I say this despite their overzealousness and the knack to disregard traffic signals even when it is unnecessary, which sometimes adds to the mess and confusion. Now, this was just the traffic police withdrawn, and for a few hours and only in and around Kampala. But imagine if all police officers deposited their weapons, uniforms and all their work tools and went totally off duty. Just for a few hours or utmost a day.

One way or the other, the police serve all of us members of the public without exception, or at a minimum, their work touches on our lives and wellbeing in some ways, and on a daily basis. Given that the institution of the police plays such a crucial everyday duty of law enforcement, maintain order, providing protection and promoting justice, for the police to be efficient and effective in serving the public, it must have the best human and financial resources at its disposal.

Yet, on the contrary, under the current regime, for long, the Force tottered under gross underfunding and was considered the go-to-place for anyone looking for a last choice option for a career.
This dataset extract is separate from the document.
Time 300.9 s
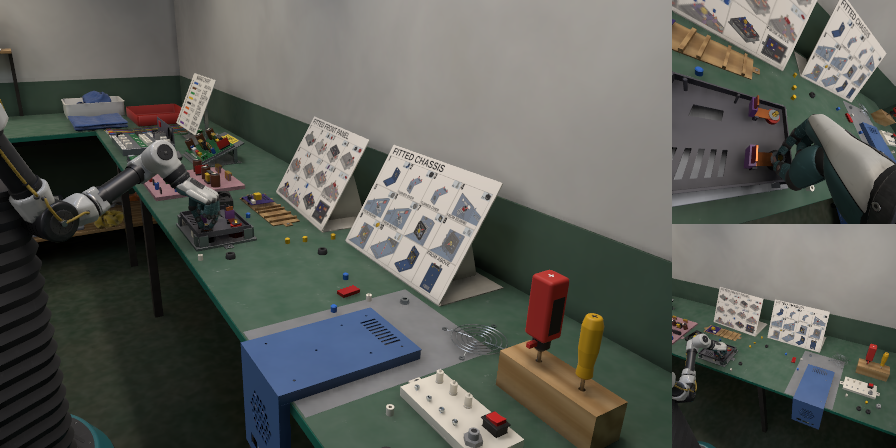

It was not until the 2000s, specifically with the appointment of Gen Kayihura as IGP in 2005, that the police underwent a dramatic turnaround with exponential flows of finances from government, the upping of recruitment of university graduates into the Force and an aggressive agenda of training, promotions and operational expansion.

Ordinarily, this was a very positive development. In practice, it was little more than a nefarious scheme to capture the police, place it firmly under the control of regime agents and partisans, and completely turn it into a tool for regime protection, away from being a professional and competent Force that impartially serves the public.

Even with the unprecedented growth in its official budget and the recruitment of better-educated officers, the Uganda Police Force for the most part remains institutionally deficient, fraught with nepotism and malfeasance.

Worse, it has been politically appropriated to serve the narrow interests of the rulers, part of a larger institutional decay, at the behest of a group that militarily captured power to rule and not lead, to pursue personal enrichment and not societal transformation.
Kayihura over-performed for his master, but got thrown under the bus, for whatever sins he may have committed against the chief, but he engineered a thoroughgoing capture of the police.

Now it does not matter who is the Inspector General of Police. What is important is that it is now an established norm to have military officers, on a mission to perpetuate the use of the police as a tool for regime protection and a conduit for channelling classified expenditure toward political activities.

Khisa is assistant professor at North Carolina State University (USA).